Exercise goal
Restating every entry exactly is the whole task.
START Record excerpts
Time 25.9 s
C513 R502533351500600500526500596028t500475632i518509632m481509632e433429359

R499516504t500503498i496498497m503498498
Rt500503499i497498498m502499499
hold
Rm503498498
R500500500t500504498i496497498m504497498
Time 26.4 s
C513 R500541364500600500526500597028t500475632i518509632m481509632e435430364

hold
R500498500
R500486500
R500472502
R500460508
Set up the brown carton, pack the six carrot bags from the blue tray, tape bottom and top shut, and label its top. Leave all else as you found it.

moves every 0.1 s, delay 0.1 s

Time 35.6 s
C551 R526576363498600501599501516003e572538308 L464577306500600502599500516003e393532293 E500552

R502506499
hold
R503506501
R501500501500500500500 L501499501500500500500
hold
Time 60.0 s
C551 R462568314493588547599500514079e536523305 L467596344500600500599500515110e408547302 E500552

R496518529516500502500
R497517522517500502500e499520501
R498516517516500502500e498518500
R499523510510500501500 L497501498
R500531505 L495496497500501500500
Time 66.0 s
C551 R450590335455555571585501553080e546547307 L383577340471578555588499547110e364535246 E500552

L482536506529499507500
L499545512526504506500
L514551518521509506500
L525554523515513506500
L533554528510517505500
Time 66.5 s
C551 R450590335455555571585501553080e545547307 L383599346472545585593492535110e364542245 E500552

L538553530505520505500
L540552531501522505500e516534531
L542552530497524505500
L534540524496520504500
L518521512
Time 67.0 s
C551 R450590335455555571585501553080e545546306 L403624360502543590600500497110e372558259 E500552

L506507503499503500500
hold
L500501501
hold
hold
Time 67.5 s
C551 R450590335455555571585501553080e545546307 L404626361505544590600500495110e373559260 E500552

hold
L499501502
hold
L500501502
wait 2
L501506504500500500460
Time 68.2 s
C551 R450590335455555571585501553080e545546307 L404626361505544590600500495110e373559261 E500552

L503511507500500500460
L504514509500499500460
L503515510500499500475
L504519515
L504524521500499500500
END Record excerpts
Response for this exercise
Time 25.9 s
C513 R502533351500600500526500596028t500475632i518509632m481509632e433429359

R499516504t500503498i496498497m503498498
Rt500503499i497498498m502499499
hold
Rm503498498
R500500500t500504498i496497498m504497498
Time 26.4 s
C513 R500541364500600500526500597028t500475632i518509632m481509632e435430364

hold
R500498500
R500486500
R500472502
R500460508
Set up the brown carton, pack the six carrot bags from the blue tray, tape bottom and top shut, and label its top. Leave all else as you found it.

moves every 0.1 s, delay 0.1 s

Time 35.6 s
C551 R526576363498600501599501516003e572538308 L464577306500600502599500516003e393532293 E500552

R502506499
hold
R503506501
R501500501500500500500 L501499501500500500500
hold
Time 60.0 s
C551 R462568314493588547599500514079e536523305 L467596344500600500599500515110e408547302 E500552

R496518529516500502500
R497517522517500502500e499520501
R498516517516500502500e498518500
R499523510510500501500 L497501498
R500531505 L495496497500501500500
Time 66.0 s
C551 R450590335455555571585501553080e546547307 L383577340471578555588499547110e364535246 E500552

L482536506529499507500
L499545512526504506500
L514551518521509506500
L525554523515513506500
L533554528510517505500
Time 66.5 s
C551 R450590335455555571585501553080e545547307 L383599346472545585593492535110e364542245 E500552

L538553530505520505500
L540552531501522505500e516534531
L542552530497524505500
L534540524496520504500
L518521512
Time 67.0 s
C551 R450590335455555571585501553080e545546306 L403624360502543590600500497110e372558259 E500552

L506507503499503500500
hold
L500501501
hold
hold
Time 67.5 s
C551 R450590335455555571585501553080e545546307 L404626361505544590600500495110e373559260 E500552

hold
L499501502
hold
L500501502
wait 2
L501506504500500500460
Time 68.2 s
C551 R450590335455555571585501553080e545546307 L404626361505544590600500495110e373559261 E500552

L503511507500500500460
L504514509500499500460
L503515510500499500475
L504519515
L504524521500499500500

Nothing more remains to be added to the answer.